4. Apple Signs Tiny Corp Driver for Nvidia eGPUs on Apple Silicon

Apple has officially signed a third-party driver from Tiny Corp that enables AMD and Nvidia eGPUs to work with Apple Silicon Macs. The driver is specifically designed to accelerate local LLM inference rather than general graphics rendering. Developers must compile the driver using Docker, but the official signature means users no longer need to disable macOS System Integrity Protection (SIP) to use it.

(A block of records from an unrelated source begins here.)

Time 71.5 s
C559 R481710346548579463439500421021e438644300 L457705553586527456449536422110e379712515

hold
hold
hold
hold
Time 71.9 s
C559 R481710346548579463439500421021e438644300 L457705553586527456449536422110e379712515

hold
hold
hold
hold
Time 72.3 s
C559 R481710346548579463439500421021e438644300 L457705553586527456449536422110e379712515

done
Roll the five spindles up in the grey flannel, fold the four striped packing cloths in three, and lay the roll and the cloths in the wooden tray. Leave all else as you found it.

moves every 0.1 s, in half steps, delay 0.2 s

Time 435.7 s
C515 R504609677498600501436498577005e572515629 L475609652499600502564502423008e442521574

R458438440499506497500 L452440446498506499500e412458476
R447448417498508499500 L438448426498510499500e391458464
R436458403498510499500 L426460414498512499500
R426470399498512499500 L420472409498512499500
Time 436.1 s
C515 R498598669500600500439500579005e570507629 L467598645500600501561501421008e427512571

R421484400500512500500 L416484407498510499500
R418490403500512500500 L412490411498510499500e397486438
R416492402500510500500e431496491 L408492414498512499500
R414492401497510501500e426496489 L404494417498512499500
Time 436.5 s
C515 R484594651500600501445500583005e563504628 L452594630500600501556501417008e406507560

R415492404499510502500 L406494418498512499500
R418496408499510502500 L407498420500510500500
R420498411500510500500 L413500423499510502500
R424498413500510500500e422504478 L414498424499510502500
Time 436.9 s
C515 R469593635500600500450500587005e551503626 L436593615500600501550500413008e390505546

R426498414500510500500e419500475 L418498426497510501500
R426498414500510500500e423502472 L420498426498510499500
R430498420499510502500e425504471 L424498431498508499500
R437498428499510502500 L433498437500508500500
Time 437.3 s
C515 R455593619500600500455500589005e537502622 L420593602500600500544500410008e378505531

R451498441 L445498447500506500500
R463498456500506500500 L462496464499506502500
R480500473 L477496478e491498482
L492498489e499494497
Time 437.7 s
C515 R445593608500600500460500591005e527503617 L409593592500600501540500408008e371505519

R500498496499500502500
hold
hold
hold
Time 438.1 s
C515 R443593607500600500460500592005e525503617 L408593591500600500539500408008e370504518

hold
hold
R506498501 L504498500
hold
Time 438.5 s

This provides a new hardware pathway for running heavy local AI workloads on ARM-based Macs.

5. Hugging Face Releases OpenClaw Migration Tooling and Gemma4 Support

Hugging Face has published step-by-step instructions and tooling to transition OpenClaw deployments to open-source and local models. The update includes a new CLI command to authenticate and connect local environments directly to Hugging Face endpoints. Additionally, the community has confirmed that the newly released Gemma4 model is now supported and running within the OpenClaw framework. This allows developers to swap proprietary backends for local or open-weight alternatives without changing their agent harness.

6. Open Source Travel Hacking Toolkit Releases 6 New MCP Servers

A new open-source Travel Hacking Toolkit provides six Model Context Protocol (MCP) servers designed to integrate real-time travel data into AI coding assistants like Claude Code and OpenCode. The toolkit allows AI agents to directly query award flight availability, cash prices, loyalty balances, and hotel data across multiple providers. Five of the six included MCP servers operate without requiring API keys, lowering the barrier to entry for testing. This release serves as a practical reference implementation for developers building custom MCP integrations for complex, multi-API workflows.